09.03.2009
"Plant d'un arbre"
« La méthode est simple : au début on met en terre un semis. On le recouvre de terreau. On lui montre qu’on a décidé de le chérir, de le nourrir, et de l’arroser régulièrement. Viennent de mauvaises herbes, un jour que l’on pensait pluvieux quand on y repense, mais on ne s’attendait pas à ce que celles-ci s’infiltrent parmi le jeune semis. On se penche sur la petite invasion. Et on arrache doucement les herbes qui se sont plantées là. Au départ, elles vivaient autour sans empêcher le semis de lever, mais elles ont transformé en assaut ce qui au départ n’était qu’un commensalisme de bon aloi. Deux organismes vivant l’un avec l’autre, ni au dépens de l’un ni de l’autre, mais en bonne intelligence: il s’agissait bien d’une association de deux organismes d’espèces différentes, mais profitable pour l’un d’eux, et sans bénéfice ni danger pour l’autre.
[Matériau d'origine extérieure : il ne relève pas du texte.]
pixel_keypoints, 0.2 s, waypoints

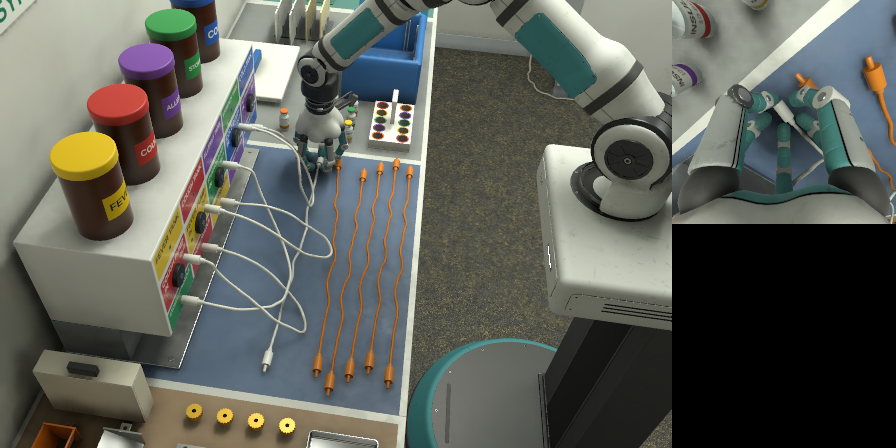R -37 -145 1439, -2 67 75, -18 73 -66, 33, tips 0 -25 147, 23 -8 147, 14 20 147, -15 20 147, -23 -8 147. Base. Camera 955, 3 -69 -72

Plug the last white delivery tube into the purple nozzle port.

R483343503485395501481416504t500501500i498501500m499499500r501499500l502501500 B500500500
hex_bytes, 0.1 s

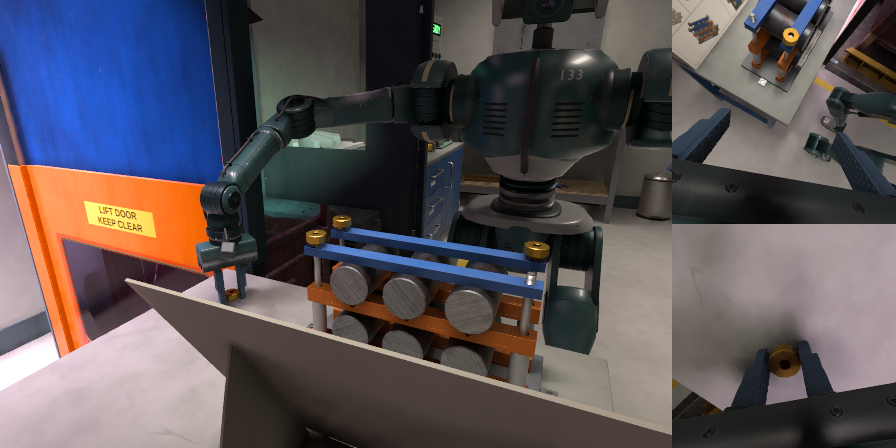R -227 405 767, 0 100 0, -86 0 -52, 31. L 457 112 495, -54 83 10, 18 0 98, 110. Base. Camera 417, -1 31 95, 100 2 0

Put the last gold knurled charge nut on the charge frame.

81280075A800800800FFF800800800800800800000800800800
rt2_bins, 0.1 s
Le paysagiste arrache d’un coup sec les petites herbes qui commençaient à piétiner et à se nourrir du suc des jeunes pousses. Deux ou trois jours se passent. Et les mauvaises herbes ne sont pas seulement réapparues, mais elles sont venues en nombre, plus fortes, plus épaisses, et se propagent dans le pot nourrissant à toute vitesse. Le paysagiste se dit qu’il aurait dû utiliser un désherbant la fois dernière. Mais il n’en a pas. Les boutiques sont vides. Le commensalisme est répandu, et personne n’a de soucis de ce genre, le semis se sacrifiant toujours et n’étant donc jamais attaqué par son hôte envahissant.
Le jardinier décide donc, chemin faisant jusque la cabane où il range ses outils, de prendre la bonne décision : le semis s’est révolté. Il n’est pas inscrit dans ses composantes de se rebeller ainsi, et c’est parce qu’il a refusé de jouer ce jeu, que les mauvaises herbes se sont mises en guerre.
Il revient donc, armé d’une petite pioche, considère le pot où le semis encore vert et jeune, essaie de pousser tant bien que mal. Une larme coule le long de sa joue de paysagiste. Il n’a pas l’habitude. Il n’est pas un bourreau. Il n’est pas un tyran. Il n’est pas un sélectionneur d’espèces. Alors, à grands coupe de pioche, il ravage la terre, lacère le terreau et ôte la vie au semis. »
ASFKT
21:41 Publié dans Mort | Lien permanent | Commentaires (2) | Trackbacks (0) | Envoyer cette note




Trackbacks
Voici l'URL pour faire un trackback sur cette note : http://diamondogs.blogspirit.com/trackback/1722766
Commentaires
putain!!!
j'ai senti le coup de pioche en lisant ton texte!!!
non seulement je suis impressionne par ton ecriture, mais au fil de tes textes, j'ai le sentiments d'assister a une naissance. dans la douleur, pas une de ces naissances modernes indolores. mais une naissance.
Ecrit par : yoshitsune | 10.03.2009
Coucou yoshi
Ce que tu écris ci dessus, me fait très plaisir: moi qui trouvais ma petite fable pas très bien écrite et plate... je me juge sévrèrement.
Oui je nais dans la douleur, comme si je sortais de moi même, et que mes inhibitions ainsi que mes croyances erronées, ne voulaient pas de cette naissance. Je lutte, je souffre, yoshi.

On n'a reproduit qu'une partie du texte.